When selecting frequency converters for your installation, you often have the choice between centralised installation, whereby the frequency converters are installed together in one or more control cabinets, and decentralised installation, whereby the frequency converters are installed in the plant, each close to the motor that the drive is controlling. Both options have their advantages and disadvantages.
The most common form of installation is beyond doubt centralised installation of frequency converters in control cabinets. The advantages of centralised control cabinet technology lie, above
all, in the protected installation of the units and centralised access to them for power, control, maintenance, and fault analysis.
With installation in the control cabinet, the primary aspect that must be taken into account is heat management, not only of the units but also of the whole installation. As a result of the heat dissipation in the control cabinet, additional cooling of the control cabinet may be necessary.
Depending on the frequency converter manufacturer’s mounting regulations, minimum distances must be maintained above and below the unit and between the unit and adjacent components. For better heat removal, direct mounting on the rear wall of the control cabinet is recommended. Some manufacturers also specify minimum distances between the individual units. It is however, preferable to mount the units side-by-side if possible in order to utilise mounting surface area effectively.
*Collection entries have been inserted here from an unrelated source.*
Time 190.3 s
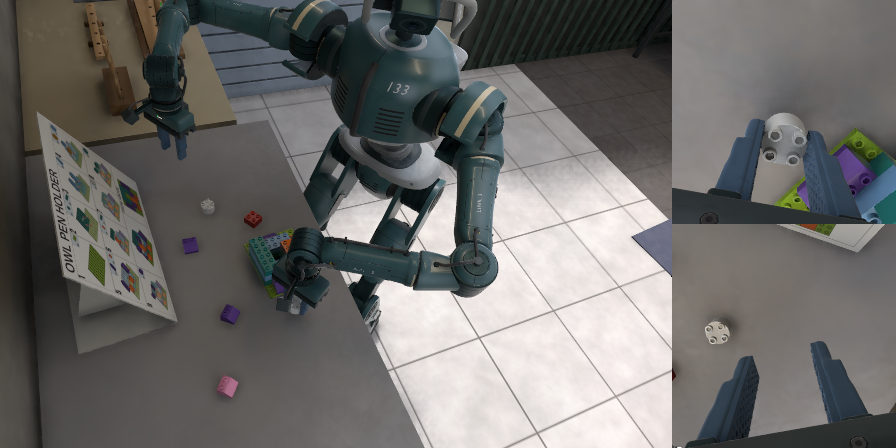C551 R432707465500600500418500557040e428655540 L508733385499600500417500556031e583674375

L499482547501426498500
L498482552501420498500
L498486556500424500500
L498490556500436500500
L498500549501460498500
A disadvantage of centralised installation in some cases is the long cable lengths to the motors. While the use of shielded cables definitely reduces the RFI effects of the motor cable, these effects are not completely eliminated.
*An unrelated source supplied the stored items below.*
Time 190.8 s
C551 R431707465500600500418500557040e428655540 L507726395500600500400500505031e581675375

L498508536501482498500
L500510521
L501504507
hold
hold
As an alternative to centralised installation, a decentralised approach to the lay-out of a facility can also be chosen. Here the frequency converter is located very close to or directly on the motor.
Motor cable lengths are thereby reduced to a minimum. In addition, decentralised installation offers advantages in fault detection, since the relationship between the controllers and their associated motors is easy to see. In decentralised confi gurations, a fieldbus is usually used to control the drives.
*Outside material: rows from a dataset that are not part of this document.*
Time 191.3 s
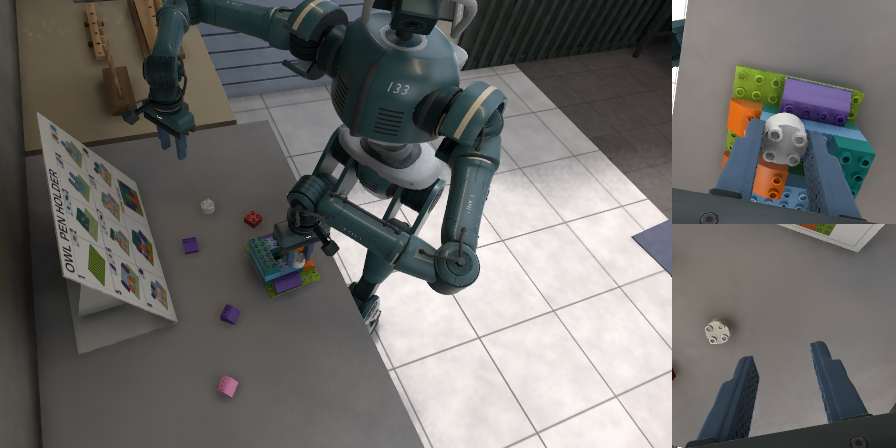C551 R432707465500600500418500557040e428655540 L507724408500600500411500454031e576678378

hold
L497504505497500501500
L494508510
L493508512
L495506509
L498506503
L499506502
When planning a decentralised installation, factors such as ambient temperatures, mains voltage drops, the limited motor cable lengths, etc. must be taken into account. Important factors such as these are often overlooked in the high-level design of engineering projects.
For example, not only the decentralised units but also the supply cables must be suitable for the installation environment. For instance the fieldbus cable must be suitable for a harsher environment and sometimes also of the flexible type. In addition, installation of units in inaccessible locations should be avoided in order to ensure quick access for servicing.
Another major consideration is the segmentation of a decentralised network. For economic reasons it is beneficial to combine units into groups or segments. Careful consideration must be given to determining which segments require other segments for their operation, and which segments can, must, may, or should continue to operate autonomously. For example, if certain chemical processes cannot be interrupted, the failure of a lower-level segment must not be allowed to disrupt important segments.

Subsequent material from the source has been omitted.